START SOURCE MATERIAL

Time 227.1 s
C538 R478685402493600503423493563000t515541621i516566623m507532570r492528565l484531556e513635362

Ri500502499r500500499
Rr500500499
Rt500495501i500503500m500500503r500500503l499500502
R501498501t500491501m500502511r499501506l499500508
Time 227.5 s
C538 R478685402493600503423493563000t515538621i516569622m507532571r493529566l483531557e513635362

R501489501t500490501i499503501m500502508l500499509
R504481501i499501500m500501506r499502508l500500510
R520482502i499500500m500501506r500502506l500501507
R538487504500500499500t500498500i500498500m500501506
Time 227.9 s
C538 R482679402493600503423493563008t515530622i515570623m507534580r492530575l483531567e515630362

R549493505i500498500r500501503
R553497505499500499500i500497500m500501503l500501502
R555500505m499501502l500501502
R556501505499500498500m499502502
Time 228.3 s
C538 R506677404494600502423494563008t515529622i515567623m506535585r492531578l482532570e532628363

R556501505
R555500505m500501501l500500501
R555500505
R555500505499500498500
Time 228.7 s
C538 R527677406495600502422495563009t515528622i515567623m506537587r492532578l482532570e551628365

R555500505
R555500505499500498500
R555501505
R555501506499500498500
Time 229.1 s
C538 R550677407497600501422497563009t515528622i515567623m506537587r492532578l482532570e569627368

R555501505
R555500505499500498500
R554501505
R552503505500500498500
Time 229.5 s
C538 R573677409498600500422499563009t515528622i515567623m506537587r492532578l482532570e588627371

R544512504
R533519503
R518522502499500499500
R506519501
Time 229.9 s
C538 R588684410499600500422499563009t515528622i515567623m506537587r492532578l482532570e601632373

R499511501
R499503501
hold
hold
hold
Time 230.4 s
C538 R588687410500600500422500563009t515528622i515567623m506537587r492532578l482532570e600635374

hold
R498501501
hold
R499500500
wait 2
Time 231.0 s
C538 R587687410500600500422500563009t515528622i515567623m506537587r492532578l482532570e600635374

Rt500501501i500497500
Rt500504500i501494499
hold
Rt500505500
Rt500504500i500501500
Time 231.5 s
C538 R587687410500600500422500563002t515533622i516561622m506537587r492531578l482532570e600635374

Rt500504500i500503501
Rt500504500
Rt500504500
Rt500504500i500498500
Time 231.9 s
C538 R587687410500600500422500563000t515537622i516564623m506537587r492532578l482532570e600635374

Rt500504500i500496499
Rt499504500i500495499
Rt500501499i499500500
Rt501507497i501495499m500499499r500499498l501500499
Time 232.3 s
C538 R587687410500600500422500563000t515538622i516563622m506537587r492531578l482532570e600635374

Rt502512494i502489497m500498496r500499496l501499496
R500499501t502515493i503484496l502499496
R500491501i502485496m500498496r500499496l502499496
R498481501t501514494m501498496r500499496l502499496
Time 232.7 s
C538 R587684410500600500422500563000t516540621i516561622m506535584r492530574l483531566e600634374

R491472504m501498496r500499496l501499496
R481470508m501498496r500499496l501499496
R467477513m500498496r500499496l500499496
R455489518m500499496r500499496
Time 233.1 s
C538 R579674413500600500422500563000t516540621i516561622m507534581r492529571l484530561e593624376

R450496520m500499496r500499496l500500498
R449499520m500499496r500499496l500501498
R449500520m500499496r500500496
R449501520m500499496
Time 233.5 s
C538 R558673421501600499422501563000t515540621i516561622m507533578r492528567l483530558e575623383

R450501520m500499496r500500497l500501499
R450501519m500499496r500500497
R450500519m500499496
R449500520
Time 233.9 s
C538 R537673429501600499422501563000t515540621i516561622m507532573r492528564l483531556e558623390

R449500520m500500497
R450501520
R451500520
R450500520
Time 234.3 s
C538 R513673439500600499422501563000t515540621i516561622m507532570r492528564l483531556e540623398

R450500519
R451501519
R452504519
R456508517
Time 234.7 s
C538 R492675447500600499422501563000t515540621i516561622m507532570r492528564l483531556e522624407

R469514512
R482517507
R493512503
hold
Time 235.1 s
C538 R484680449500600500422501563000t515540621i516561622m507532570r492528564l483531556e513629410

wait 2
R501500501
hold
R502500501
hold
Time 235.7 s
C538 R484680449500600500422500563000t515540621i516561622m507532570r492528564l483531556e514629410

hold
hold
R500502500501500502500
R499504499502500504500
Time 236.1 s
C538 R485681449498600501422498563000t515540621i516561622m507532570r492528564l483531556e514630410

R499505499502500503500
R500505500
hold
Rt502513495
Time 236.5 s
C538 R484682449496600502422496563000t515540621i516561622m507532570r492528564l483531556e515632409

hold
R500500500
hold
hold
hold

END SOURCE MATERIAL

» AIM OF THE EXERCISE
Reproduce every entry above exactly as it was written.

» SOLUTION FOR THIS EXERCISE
Time 227.1 s
C538 R478685402493600503423493563000t515541621i516566623m507532570r492528565l484531556e513635362

Ri500502499r500500499
Rr500500499
Rt500495501i500503500m500500503r500500503l499500502
R501498501t500491501m500502511r499501506l499500508
Time 227.5 s
C538 R478685402493600503423493563000t515538621i516569622m507532571r493529566l483531557e513635362

R501489501t500490501i499503501m500502508l500499509
R504481501i499501500m500501506r499502508l500500510
R520482502i499500500m500501506r500502506l500501507
R538487504500500499500t500498500i500498500m500501506
Time 227.9 s
C538 R482679402493600503423493563008t515530622i515570623m507534580r492530575l483531567e515630362

R549493505i500498500r500501503
R553497505499500499500i500497500m500501503l500501502
R555500505m499501502l500501502
R556501505499500498500m499502502
Time 228.3 s
C538 R506677404494600502423494563008t515529622i515567623m506535585r492531578l482532570e532628363

R556501505
R555500505m500501501l500500501
R555500505
R555500505499500498500
Time 228.7 s
C538 R527677406495600502422495563009t515528622i515567623m506537587r492532578l482532570e551628365

R555500505
R555500505499500498500
R555501505
R555501506499500498500
Time 229.1 s
C538 R550677407497600501422497563009t515528622i515567623m506537587r492532578l482532570e569627368

R555501505
R555500505499500498500
R554501505
R552503505500500498500
Time 229.5 s
C538 R573677409498600500422499563009t515528622i515567623m506537587r492532578l482532570e588627371

R544512504
R533519503
R518522502499500499500
R506519501
Time 229.9 s
C538 R588684410499600500422499563009t515528622i515567623m506537587r492532578l482532570e601632373

R499511501
R499503501
hold
hold
hold
Time 230.4 s
C538 R588687410500600500422500563009t515528622i515567623m506537587r492532578l482532570e600635374

hold
R498501501
hold
R499500500
wait 2
Time 231.0 s
C538 R587687410500600500422500563009t515528622i515567623m506537587r492532578l482532570e600635374

Rt500501501i500497500
Rt500504500i501494499
hold
Rt500505500
Rt500504500i500501500
Time 231.5 s
C538 R587687410500600500422500563002t515533622i516561622m506537587r492531578l482532570e600635374

Rt500504500i500503501
Rt500504500
Rt500504500
Rt500504500i500498500
Time 231.9 s
C538 R587687410500600500422500563000t515537622i516564623m506537587r492532578l482532570e600635374

Rt500504500i500496499
Rt499504500i500495499
Rt500501499i499500500
Rt501507497i501495499m500499499r500499498l501500499
Time 232.3 s
C538 R587687410500600500422500563000t515538622i516563622m506537587r492531578l482532570e600635374

Rt502512494i502489497m500498496r500499496l501499496
R500499501t502515493i503484496l502499496
R500491501i502485496m500498496r500499496l502499496
R498481501t501514494m501498496r500499496l502499496
Time 232.7 s
C538 R587684410500600500422500563000t516540621i516561622m506535584r492530574l483531566e600634374

R491472504m501498496r500499496l501499496
R481470508m501498496r500499496l501499496
R467477513m500498496r500499496l500499496
R455489518m500499496r500499496
Time 233.1 s
C538 R579674413500600500422500563000t516540621i516561622m507534581r492529571l484530561e593624376

R450496520m500499496r500499496l500500498
R449499520m500499496r500499496l500501498
R449500520m500499496r500500496
R449501520m500499496
Time 233.5 s
C538 R558673421501600499422501563000t515540621i516561622m507533578r492528567l483530558e575623383

R450501520m500499496r500500497l500501499
R450501519m500499496r500500497
R450500519m500499496
R449500520
Time 233.9 s
C538 R537673429501600499422501563000t515540621i516561622m507532573r492528564l483531556e558623390

R449500520m500500497
R450501520
R451500520
R450500520
Time 234.3 s
C538 R513673439500600499422501563000t515540621i516561622m507532570r492528564l483531556e540623398

R450500519
R451501519
R452504519
R456508517
Time 234.7 s
C538 R492675447500600499422501563000t515540621i516561622m507532570r492528564l483531556e522624407

R469514512
R482517507
R493512503
hold
Time 235.1 s
C538 R484680449500600500422501563000t515540621i516561622m507532570r492528564l483531556e513629410

wait 2
R501500501
hold
R502500501
hold
Time 235.7 s
C538 R484680449500600500422500563000t515540621i516561622m507532570r492528564l483531556e514629410

hold
hold
R500502500501500502500
R499504499502500504500
Time 236.1 s
C538 R485681449498600501422498563000t515540621i516561622m507532570r492528564l483531556e514630410

R499505499502500503500
R500505500
hold
Rt502513495
Time 236.5 s
C538 R484682449496600502422496563000t515540621i516561622m507532570r492528564l483531556e515632409

hold
R500500500
hold
hold
hold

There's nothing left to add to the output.